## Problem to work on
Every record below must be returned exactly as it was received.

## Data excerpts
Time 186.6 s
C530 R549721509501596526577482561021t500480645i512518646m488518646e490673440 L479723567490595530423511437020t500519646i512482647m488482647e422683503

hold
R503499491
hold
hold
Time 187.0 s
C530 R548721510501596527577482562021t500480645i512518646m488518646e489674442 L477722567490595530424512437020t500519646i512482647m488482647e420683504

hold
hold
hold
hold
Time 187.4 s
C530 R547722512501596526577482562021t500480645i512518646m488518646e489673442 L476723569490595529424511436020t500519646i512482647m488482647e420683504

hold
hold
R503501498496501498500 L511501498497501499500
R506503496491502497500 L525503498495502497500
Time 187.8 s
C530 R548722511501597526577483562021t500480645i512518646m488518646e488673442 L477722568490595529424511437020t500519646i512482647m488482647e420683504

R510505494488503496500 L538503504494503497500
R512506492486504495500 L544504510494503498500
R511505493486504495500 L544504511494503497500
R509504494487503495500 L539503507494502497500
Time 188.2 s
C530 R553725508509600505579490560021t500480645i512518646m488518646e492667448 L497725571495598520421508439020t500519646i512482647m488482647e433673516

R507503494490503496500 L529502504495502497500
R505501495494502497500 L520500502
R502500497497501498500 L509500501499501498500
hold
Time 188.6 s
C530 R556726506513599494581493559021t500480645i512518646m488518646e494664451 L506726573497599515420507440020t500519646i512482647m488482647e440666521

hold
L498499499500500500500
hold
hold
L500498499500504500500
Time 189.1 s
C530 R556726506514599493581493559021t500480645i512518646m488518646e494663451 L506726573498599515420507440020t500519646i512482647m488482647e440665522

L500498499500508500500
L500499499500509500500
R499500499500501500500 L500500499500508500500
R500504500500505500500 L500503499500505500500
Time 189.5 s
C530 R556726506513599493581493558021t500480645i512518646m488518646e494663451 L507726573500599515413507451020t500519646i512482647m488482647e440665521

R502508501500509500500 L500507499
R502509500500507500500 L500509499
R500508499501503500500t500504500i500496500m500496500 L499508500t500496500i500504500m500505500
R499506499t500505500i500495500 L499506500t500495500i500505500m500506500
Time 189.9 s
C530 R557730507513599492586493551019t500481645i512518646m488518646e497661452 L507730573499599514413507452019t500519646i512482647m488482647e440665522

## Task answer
Time 186.6 s
C530 R549721509501596526577482561021t500480645i512518646m488518646e490673440 L479723567490595530423511437020t500519646i512482647m488482647e422683503

hold
R503499491
hold
hold
Time 187.0 s
C530 R548721510501596527577482562021t500480645i512518646m488518646e489674442 L477722567490595530424512437020t500519646i512482647m488482647e420683504

hold
hold
hold
hold
Time 187.4 s
C530 R547722512501596526577482562021t500480645i512518646m488518646e489673442 L476723569490595529424511436020t500519646i512482647m488482647e420683504

hold
hold
R503501498496501498500 L511501498497501499500
R506503496491502497500 L525503498495502497500
Time 187.8 s
C530 R548722511501597526577483562021t500480645i512518646m488518646e488673442 L477722568490595529424511437020t500519646i512482647m488482647e420683504

R510505494488503496500 L538503504494503497500
R512506492486504495500 L544504510494503498500
R511505493486504495500 L544504511494503497500
R509504494487503495500 L539503507494502497500
Time 188.2 s
C530 R553725508509600505579490560021t500480645i512518646m488518646e492667448 L497725571495598520421508439020t500519646i512482647m488482647e433673516

R507503494490503496500 L529502504495502497500
R505501495494502497500 L520500502
R502500497497501498500 L509500501499501498500
hold
Time 188.6 s
C530 R556726506513599494581493559021t500480645i512518646m488518646e494664451 L506726573497599515420507440020t500519646i512482647m488482647e440666521

hold
L498499499500500500500
hold
hold
L500498499500504500500
Time 189.1 s
C530 R556726506514599493581493559021t500480645i512518646m488518646e494663451 L506726573498599515420507440020t500519646i512482647m488482647e440665522

L500498499500508500500
L500499499500509500500
R499500499500501500500 L500500499500508500500
R500504500500505500500 L500503499500505500500
Time 189.5 s
C530 R556726506513599493581493558021t500480645i512518646m488518646e494663451 L507726573500599515413507451020t500519646i512482647m488482647e440665521

R502508501500509500500 L500507499
R502509500500507500500 L500509499
R500508499501503500500t500504500i500496500m500496500 L499508500t500496500i500504500m500505500
R499506499t500505500i500495500 L499506500t500495500i500505500m500506500
Time 189.9 s
C530 R557730507513599492586493551019t500481645i512518646m488518646e497661452 L507730573499599514413507452019t500519646i512482647m488482647e440665522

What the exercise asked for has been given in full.